LemmaBench: A Live, Research-Level Benchmark to Evaluate LLM Capabilities in Mathematics
arXiv:2602.24173v1 Announce Type: new Abstract: We present a new approach for benchmarking Large Language Model (LLM) capabilities on research-level mathematics. Existing benchmarks largely rely on static, hand-curated sets of contest or textbook-style problems as proxies for mathematical research. Instead, we establish an updatable benchmark evaluating models directly on the latest research results in mathematics. This consists of an automatic pipeline that extracts lemmas from arXiv and rewrites them into self-contained statements by making all assumptions and required definitions explicit. It results in a benchmark that can be updated regularly with new problems taken directly from human mathematical research, while previous instances can be used for training without compromising future evaluations. We benchmark current state-of-the-art LLMs, which obtain around 10-15$\%$ accuracy in theorem proving (pass@1) depending on the model, showing that there is currently a large margin of
arXiv:2602.24173v1 Announce Type: new Abstract: We present a new approach for benchmarking Large Language Model (LLM) capabilities on research-level mathematics. Existing benchmarks largely rely on static, hand-curated sets of contest or textbook-style problems as proxies for mathematical research. Instead, we establish an updatable benchmark evaluating models directly on the latest research results in mathematics. This consists of an automatic pipeline that extracts lemmas from arXiv and rewrites them into self-contained statements by making all assumptions and required definitions explicit. It results in a benchmark that can be updated regularly with new problems taken directly from human mathematical research, while previous instances can be used for training without compromising future evaluations.
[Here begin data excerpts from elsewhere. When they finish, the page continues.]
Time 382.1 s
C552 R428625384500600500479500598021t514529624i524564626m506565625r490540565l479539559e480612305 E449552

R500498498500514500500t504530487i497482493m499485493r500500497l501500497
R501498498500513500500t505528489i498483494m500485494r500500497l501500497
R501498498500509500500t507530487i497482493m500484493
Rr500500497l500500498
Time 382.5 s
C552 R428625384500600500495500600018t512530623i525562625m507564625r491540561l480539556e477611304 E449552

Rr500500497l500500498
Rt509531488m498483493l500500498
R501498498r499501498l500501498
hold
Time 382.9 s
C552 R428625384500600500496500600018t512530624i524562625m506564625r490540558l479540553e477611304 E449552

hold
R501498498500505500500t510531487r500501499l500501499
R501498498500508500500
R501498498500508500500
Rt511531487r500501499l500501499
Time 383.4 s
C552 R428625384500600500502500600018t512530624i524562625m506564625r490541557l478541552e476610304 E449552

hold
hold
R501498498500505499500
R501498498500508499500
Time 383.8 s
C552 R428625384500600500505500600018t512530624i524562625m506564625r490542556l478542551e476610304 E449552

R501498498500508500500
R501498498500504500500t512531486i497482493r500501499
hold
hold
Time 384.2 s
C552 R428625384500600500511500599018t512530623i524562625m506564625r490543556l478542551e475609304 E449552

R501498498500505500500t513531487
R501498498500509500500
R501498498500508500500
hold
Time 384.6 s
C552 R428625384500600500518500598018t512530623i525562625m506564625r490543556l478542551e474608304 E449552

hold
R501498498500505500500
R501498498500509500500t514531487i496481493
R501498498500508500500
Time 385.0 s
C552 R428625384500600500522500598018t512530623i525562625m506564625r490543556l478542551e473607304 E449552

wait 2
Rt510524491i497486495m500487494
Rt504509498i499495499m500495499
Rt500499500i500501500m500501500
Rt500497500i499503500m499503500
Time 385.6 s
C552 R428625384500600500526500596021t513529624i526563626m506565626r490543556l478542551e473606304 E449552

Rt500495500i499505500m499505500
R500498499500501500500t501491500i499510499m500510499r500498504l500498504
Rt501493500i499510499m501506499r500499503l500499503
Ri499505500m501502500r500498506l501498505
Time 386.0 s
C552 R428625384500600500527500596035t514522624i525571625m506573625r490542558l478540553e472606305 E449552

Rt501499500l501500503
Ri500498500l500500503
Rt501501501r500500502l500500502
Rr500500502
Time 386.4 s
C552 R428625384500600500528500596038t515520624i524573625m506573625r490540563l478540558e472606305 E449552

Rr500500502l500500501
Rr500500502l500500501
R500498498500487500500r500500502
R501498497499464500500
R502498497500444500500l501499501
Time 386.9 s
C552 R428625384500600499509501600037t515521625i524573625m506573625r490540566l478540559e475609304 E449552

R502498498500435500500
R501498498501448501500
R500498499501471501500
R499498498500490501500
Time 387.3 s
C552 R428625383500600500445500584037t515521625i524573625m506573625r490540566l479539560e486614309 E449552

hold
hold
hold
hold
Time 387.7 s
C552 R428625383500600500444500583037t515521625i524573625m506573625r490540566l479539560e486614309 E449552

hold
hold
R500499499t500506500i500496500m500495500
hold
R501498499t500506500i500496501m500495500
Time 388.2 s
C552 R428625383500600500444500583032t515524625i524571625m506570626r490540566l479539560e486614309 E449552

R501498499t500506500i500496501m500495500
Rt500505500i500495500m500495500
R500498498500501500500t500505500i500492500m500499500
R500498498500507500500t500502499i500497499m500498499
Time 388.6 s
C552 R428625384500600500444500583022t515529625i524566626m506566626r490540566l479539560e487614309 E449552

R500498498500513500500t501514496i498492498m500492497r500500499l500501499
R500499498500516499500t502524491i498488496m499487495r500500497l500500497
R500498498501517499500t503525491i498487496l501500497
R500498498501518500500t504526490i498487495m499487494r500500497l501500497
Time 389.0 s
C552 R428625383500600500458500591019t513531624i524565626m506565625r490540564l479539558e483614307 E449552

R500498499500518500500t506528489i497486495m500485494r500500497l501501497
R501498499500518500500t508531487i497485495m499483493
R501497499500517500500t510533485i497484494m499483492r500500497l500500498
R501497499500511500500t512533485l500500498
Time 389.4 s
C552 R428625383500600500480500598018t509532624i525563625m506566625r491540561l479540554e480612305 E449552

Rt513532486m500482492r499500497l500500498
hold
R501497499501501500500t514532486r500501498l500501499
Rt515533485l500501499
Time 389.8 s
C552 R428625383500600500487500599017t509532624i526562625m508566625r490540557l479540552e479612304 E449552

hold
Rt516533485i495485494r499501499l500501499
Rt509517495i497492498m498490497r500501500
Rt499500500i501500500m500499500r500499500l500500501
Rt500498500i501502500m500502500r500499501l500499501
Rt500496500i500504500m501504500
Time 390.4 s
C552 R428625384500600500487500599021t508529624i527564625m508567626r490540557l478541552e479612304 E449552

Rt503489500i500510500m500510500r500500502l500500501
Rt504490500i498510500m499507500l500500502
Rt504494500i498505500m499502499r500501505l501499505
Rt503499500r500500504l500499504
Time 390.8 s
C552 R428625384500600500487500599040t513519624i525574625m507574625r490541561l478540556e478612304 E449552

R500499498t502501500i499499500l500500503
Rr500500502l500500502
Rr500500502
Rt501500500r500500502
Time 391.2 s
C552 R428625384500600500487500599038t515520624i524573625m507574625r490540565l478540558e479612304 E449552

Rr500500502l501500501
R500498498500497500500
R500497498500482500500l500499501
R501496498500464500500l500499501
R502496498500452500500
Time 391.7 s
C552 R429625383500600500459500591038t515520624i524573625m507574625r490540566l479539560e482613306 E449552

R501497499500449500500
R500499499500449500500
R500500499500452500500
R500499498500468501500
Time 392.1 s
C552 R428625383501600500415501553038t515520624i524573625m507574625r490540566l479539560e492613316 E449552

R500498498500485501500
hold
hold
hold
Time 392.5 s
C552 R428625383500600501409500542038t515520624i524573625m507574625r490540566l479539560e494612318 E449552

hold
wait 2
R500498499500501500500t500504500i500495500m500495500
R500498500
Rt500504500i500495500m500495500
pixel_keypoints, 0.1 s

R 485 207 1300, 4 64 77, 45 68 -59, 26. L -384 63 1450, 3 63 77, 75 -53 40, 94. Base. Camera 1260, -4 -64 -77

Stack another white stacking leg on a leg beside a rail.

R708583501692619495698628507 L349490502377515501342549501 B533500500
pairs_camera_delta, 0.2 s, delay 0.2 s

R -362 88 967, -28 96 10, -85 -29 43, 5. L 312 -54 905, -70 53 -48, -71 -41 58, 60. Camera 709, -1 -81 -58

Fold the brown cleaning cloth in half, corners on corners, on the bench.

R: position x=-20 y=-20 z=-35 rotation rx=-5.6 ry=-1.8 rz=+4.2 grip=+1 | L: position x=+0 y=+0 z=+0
We benchmark current state-of-the-art LLMs, which obtain around 10-15$\%$ accuracy in theorem proving (pass@1) depending on the model, showing that there is currently a large margin of progression for LLMs to reach human-level proving capabilities in a research context.
Executive Summary
The article presents LemmaBench, a novel benchmark designed to assess the capabilities of Large Language Models (LLMs) in mathematics at a research level. Unlike existing benchmarks, LemmaBench relies on an automated pipeline that extracts lemmas from arXiv and rephrases them into self-contained statements. The authors demonstrate the effectiveness of LemmaBench by evaluating state-of-the-art LLMs, which achieve 10-15% accuracy in theorem proving. This finding highlights a significant gap between LLM performance and human-level capabilities. LemmaBench's dynamic nature enables the benchmark to stay up-to-date with the latest mathematical research, allowing for more accurate assessments of LLMs. The results have important implications for the development of AI systems capable of contributing to human research, and the authors' approach can be applied to other domains where dynamic benchmarks are necessary.
Key Points
- ▸ LemmaBench is a novel benchmark for evaluating LLM capabilities in research-level mathematics
- ▸ The benchmark relies on an automated pipeline to extract and rephrase lemmas from arXiv
- ▸ State-of-the-art LLMs achieve 10-15% accuracy in theorem proving using LemmaBench
Merits
Strength in Design
The use of an automated pipeline to update the benchmark with the latest research results is a significant strength, allowing for more accurate assessments of LLMs over time.
Demerits
Limited Generalizability
The results may not generalize to other domains or types of mathematical problems, which could limit the applicability of LemmaBench.
Expert Commentary
The introduction of LemmaBench represents a significant advancement in the field of AI evaluation, particularly in the context of research-level mathematics. By leveraging an automated pipeline to extract and rephrase lemmas from arXiv, the authors have created a dynamic benchmark that can adapt to the latest research developments. The results of this study highlight the substantial gap between LLM performance and human-level capabilities, underscoring the need for continued research and development in this area. Furthermore, the approach taken by the authors can be applied to other domains where dynamic benchmarks are necessary, offering a valuable framework for evaluating AI systems in a rapidly evolving research landscape.
Recommendations
- ✓ Future research should focus on developing LLMs that can effectively leverage dynamic benchmarks like LemmaBench to improve their performance and capabilities.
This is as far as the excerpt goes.